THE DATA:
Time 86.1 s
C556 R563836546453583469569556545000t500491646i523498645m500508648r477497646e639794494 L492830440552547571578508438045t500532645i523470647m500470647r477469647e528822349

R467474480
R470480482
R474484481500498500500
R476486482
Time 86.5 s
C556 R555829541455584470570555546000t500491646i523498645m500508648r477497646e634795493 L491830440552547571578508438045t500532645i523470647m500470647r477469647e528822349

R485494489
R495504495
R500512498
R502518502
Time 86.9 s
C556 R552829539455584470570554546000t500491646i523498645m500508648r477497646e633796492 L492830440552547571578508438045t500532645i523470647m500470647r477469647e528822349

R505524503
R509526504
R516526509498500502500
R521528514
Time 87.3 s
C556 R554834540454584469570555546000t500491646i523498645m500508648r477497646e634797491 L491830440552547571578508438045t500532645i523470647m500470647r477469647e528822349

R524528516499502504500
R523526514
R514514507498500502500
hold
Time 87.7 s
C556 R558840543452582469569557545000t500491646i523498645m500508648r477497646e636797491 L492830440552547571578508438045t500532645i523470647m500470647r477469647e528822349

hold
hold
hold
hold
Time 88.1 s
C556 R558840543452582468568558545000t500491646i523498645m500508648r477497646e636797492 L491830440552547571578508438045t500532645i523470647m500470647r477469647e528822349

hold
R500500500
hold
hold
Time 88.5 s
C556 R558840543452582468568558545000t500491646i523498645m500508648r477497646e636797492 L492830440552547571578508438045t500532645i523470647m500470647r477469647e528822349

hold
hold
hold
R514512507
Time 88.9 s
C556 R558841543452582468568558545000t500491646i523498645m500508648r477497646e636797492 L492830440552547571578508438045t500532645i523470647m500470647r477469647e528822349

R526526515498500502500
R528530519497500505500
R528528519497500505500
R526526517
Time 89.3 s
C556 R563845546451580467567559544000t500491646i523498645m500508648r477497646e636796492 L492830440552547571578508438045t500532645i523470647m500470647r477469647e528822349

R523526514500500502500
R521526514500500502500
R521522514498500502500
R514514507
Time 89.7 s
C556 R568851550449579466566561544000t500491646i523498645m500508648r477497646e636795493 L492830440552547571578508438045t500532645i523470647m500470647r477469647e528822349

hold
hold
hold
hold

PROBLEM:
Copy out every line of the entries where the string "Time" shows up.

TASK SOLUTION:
Time 86.1 s
Time 86.5 s
Time 86.9 s
Time 87.3 s
Time 87.7 s
Time 88.1 s
Time 88.5 s
Time 88.9 s
Time 89.3 s
Time 89.7 s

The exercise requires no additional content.